Old media companies spent much of last year having a mid-life crisis. Made to feel dull and grey, they willingly gave their name to younger, funkier, online rivals in a vaguely desperate attempt to look cool.
Now, the morning after the internet party of the night before, many of these grey-beards are suddenly seeing their once-cocky adolescent partners in a whole new light. Why put up with all the whining and the blemishes when time, money and reputation now seem much more attractive?
Few old media companies underline this new confidence in maturity as much as the Old Grey Lady. The New York Times and TheStreet.com, in a little-noticed sidebar to the news that a financial website was closing its UK operations and sacking 40 people in the US, announced that their joint newsroom was to be shuttered.

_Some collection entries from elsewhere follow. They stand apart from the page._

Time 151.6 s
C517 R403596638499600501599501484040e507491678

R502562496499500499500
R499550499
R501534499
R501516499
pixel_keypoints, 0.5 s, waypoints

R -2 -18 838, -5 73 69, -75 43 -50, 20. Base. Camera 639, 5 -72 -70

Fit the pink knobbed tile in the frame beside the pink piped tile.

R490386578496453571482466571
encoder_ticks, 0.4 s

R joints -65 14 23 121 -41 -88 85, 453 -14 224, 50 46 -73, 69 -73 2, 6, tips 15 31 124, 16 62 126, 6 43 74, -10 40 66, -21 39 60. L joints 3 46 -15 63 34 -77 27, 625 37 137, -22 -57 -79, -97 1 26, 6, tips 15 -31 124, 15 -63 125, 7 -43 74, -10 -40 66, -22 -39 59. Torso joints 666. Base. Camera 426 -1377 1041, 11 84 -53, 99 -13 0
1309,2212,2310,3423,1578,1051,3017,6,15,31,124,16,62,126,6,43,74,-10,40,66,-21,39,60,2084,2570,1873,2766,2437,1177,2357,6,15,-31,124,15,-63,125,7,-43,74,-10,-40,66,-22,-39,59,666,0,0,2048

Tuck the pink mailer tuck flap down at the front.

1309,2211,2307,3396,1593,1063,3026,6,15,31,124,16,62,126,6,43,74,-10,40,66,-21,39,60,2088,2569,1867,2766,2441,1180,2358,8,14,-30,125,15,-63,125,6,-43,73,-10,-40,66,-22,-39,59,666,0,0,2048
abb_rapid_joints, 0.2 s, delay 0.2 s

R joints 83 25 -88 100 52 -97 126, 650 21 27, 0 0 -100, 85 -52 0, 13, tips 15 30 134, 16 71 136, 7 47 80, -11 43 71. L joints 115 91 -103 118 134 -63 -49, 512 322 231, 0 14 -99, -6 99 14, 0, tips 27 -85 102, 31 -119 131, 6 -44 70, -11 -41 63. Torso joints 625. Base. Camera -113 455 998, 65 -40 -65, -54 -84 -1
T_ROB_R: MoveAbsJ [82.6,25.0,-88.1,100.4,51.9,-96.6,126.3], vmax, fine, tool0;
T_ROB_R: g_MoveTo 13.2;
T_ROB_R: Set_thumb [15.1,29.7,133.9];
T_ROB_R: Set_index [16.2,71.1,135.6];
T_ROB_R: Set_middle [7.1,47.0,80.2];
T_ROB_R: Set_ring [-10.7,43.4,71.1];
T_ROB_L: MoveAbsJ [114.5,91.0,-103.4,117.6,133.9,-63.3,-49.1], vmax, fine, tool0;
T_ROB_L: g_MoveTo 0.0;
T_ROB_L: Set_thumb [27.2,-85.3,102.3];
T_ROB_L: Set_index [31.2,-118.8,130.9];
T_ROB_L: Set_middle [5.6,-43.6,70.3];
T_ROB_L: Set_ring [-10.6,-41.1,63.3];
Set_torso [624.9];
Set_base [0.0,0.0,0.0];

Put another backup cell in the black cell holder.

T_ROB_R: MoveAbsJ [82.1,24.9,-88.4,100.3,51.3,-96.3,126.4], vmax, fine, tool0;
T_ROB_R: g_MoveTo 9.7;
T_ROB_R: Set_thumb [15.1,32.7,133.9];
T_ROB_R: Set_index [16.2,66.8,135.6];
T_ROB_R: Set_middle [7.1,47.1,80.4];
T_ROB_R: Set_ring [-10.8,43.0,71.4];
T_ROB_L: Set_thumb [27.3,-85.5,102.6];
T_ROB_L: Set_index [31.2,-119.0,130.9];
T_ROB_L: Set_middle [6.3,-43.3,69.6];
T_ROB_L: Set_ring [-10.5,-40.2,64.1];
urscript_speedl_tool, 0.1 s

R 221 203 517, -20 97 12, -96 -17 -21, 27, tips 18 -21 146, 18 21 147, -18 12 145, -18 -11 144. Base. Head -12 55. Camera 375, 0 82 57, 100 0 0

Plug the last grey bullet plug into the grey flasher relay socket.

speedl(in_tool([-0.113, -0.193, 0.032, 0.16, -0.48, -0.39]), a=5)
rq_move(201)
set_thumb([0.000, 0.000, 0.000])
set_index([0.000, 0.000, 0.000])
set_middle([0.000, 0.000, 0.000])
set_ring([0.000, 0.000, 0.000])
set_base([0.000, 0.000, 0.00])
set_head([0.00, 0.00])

The collapse of this 18-month-old experiment marks a new chapter in the development of online news operations. The partnership between the New York Times and TheStreet.com was one of the earliest efforts to amalgamate the best of the new and the old in the rush online. The newspaper wanted the pizzazz and speed of the newcomer, while the website craved more credibility.
In stilted comments made at the time of the announcement, both companies said they had learned a lot from each other and had ended their relationship by mutual consent. The New York Times still has a 5.7% stake in TheStreet.com.
Money was not the cause of the split, in spite of signs of retrenchment on both sides. Problems arose because of editorial rather than financial values: the New York Times felt it no longer needed to be told how to write fast business news for its online readers by an outfit that did not share its values or ideals.
Bill Keller, the managing editor of the newspaper, says that the world now recognises that inventiveness and energy are no longer the province of the new. "This has definitely been a learning experience," he says of the joint newsroom, before adding: "It has underscored that we old media folk can actually do new media ourselves. We don't have to do it in partnership with a dot.com."
The seven journalists of the joint newsroom who sat in the Wall Street offices of TheStreet.com were pulled in different directions by the two partners. Simply put, one wanted fast and furious news to use for investors, while the other wanted considered exclusives and analysis. Neither side was ultimately happy with what was produced.
Executives at TheStreet.com had hoped to be able to work more closely with their colleagues at the NYT, but it was not to be.
Research into the readership of both organisations could have highlighted the gulf between them. TheStreet.com provides waves of instant financial news and aggressive analysis in a format prized by market professionals and investors. Readers of the New York Times have more general but perhaps more sophisticated interests.
Keller highlighted the gulf between the two when he compared the ambitions of TheStreet.com with the financial equivalent of a sweatshop. "TheStreet.com conceived of [the joint venture] as a boiler-room, while we conceived of it more as a newsroom."
The newspaper intends to appoint two or three of the joint newsroom journalists to something it calls a continuous newsdesk, an eight-strong operation which files online stories. These journalists are all fully fledged members of NYT staff, unlike those in the joint newsroom. The continuous newsdesk, established 18 months ago, was also an experiment. Set up in the heart of the NYT's own newsroom, it was one that worked, however.
The collapse of one of the earliest affairs between old and new media companies raises questions for other partnerships. Few, however, are showing any outward signs of such a culture clash.
Indeed, just a few days before, FTMarketwatch.com, a joint venture between the Financial Times and Marketwatch, a US website, announced its intention to expand into Germany. Both the FT and CBS, the US television network, own significant stakes in Marketwatch, although the transatlantic ventures are managed separately.
Other partnerships, notably that between the Washington Post and MSNBC.com, are sharing editorial rather than financial resources. The situation is fluid, with many media companies still toying with the go-it-alone versus the alliance route in the US. Larry Kramer, the chief executive of Marketwatch.com, says: "Everybody is trying to figure out how to get to where they want to be and how best to manage their business in a changing climate."
For the New York Times, where they want to be for now is left alone to their own considerable resources.